After the Nazis came to power in 1933, they began to dismantle what they perceived as a decadent culture of homosexuality. They closed gay bars, associations and newspapers. Between 1937 and 1939, they arrested about 90,000 men under the German Criminal Code for being gay. Between 5,000 to 15,000 men were sent to concentration camps, where they were identified by a pink triangle on their prisoner uniform. They were subjected to hard labour and inhumane medical experiments. Sexual relations between women were not subject to the same laws even though this was not acceptable in Nazi Germany.

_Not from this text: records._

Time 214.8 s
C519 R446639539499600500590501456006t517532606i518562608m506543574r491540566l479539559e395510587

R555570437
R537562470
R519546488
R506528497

In May 1933, in their pursuit of destroying any existence of homosexual communities, a group of Nazi students together with members of the Sturmabteilung (a paramilitary organization associated with the Nazi Party), broke into the Hirschfeld Institute, stealing books, clinical files and artifacts. These were all publicly destroyed in book burning ceremonies across Germany, as the Nazis claimed the books were “un-German.”

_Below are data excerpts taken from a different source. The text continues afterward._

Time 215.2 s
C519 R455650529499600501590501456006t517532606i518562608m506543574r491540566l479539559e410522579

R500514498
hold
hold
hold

The Institute was forced to close down shortly after. At the time, Hirschfeld was not in Germany as he was travelling to deliver his lectures. Following threats, Hirschfeld decided to move to Switzerland as Germany, his country of birth, had become a dangerous place for him. He eventually moved to the French coast due to health issues.

Although to the Nazis Hirschfeld was a symbol of “un-German” culture, today he is recognized as an important early pioneer of LGBTQ+ rights and the related movement. In the 1990’s, the German government also recognized the Nazi persecution of homosexuals by overturning convictions that had been made under this regime.